At 00:18 21st Dec 2010, onward-ho wrote:There is a huge swelling dam of unfulfilled dreams and plans.Dashed hopes.
And like the worst household, we blame it on the servants, in this case the civil servants.We have to get rid of them.Really?
We blame it on the last government, we blame it on the banks, we blame it on the Chinese, we blame it on the rich, we blame it on the poor.we blame immigrants, we blame speculators, bondtraders, Europeans, Americans, Scots even, Icelanders, Greeks, Portuguese, Spanish, Italians, Greeks and now the Irish.
Blame blame blame blame blame.
In the last government we used to have dreams, but now we think it was a mirage.
Where we are now reflects our low national self-esteem.Not being nationalistic here, I think that petty nationalism is part of low self-esteem. And self-overesteem. Look at North Korea, Russia, or Iran or Afghanistan or Serbia.
And that World Cup bid hasn't helped UK either.What were the BBC thinking of, broadcasting about judge corruption before the bid?
America is looking Hellish after Wikileaks, and Britain is looking like a toady to America for stalling and giving the Americans time to extradite Assange.
Remember we used to think of that Place in the Sun,or Relocate Relocate.
With the crunch the young have had to put their hopes of buying their first home on hold, middle-lifers are trapped and unable to move into a bigger family home , or sell and divorce and buy two smaller homes, the elderly find downsizing not worth the effort.
Enterprising people cannot buy land or do a mini-development or open a shop.

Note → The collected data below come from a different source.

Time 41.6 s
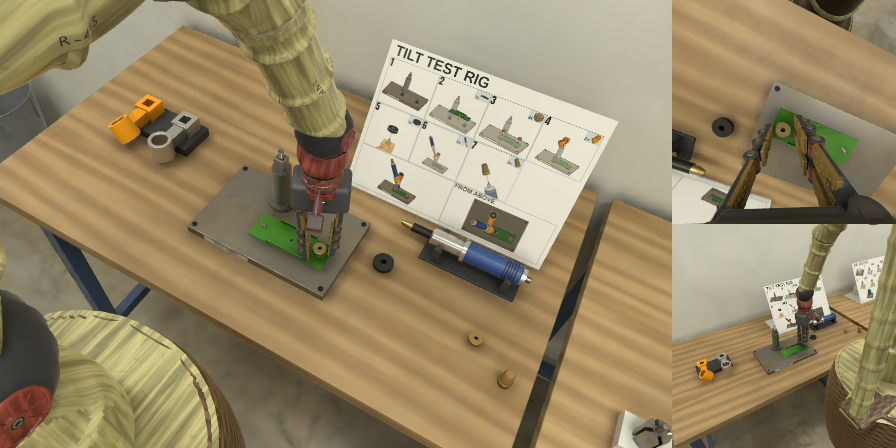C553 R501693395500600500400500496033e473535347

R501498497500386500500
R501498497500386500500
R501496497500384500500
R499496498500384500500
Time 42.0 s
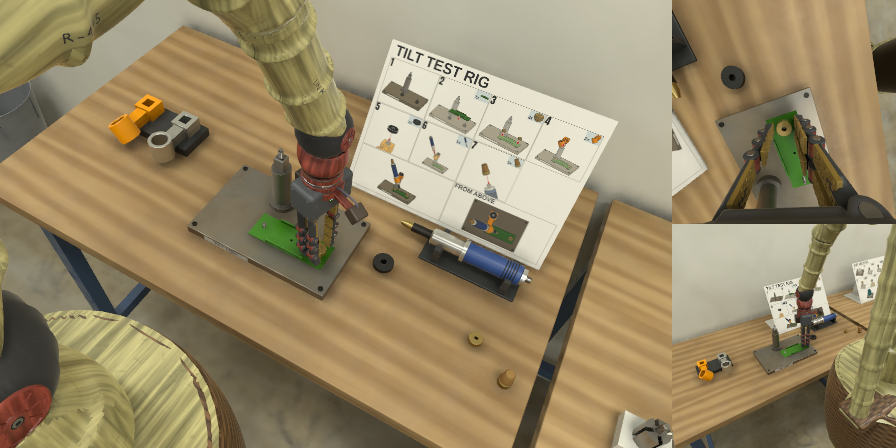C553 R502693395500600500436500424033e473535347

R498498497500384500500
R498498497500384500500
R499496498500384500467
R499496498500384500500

Students are being discourged from learning .
Hope is being abandoned.
And it is no coincidence that the Coalition are in power.
They cannot even manage a snowplough.
They are the prophets of blame.
And yes, Labour let us down by getting us into these stupid wars on the back of an alliance with a fading and then-crazy superpower that has outlived its usefulness.For that they deserve blame.

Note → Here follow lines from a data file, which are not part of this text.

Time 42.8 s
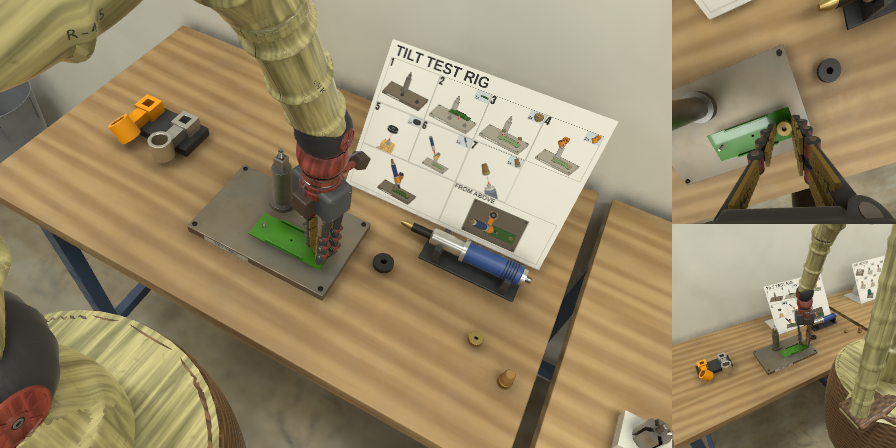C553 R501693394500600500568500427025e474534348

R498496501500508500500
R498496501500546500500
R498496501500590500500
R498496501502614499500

And our economy was bubbling and zinging a bit like China is now.
And for that they deserve blame but they deserve credit too.
Labour were right about so many things but the crunch was a massive global event we did not see coming before it was too late.
It hit us hard because we were doing so well.
Brown was brought in because of his determination and perceived lack of Spin, but his lack of being anything other than pathetic at spin was deadly. I loved him , but he was not liked by the electorate and even less so by his own party.
He was The Incredible Sulk, King Kong on telly ,so very, very right about the response to the world crunch,but so very, very wrong about how to appeal to voters.
His Cabinet and the old codgers and the young plotters were disloyal and mealymouthed just when he needed them.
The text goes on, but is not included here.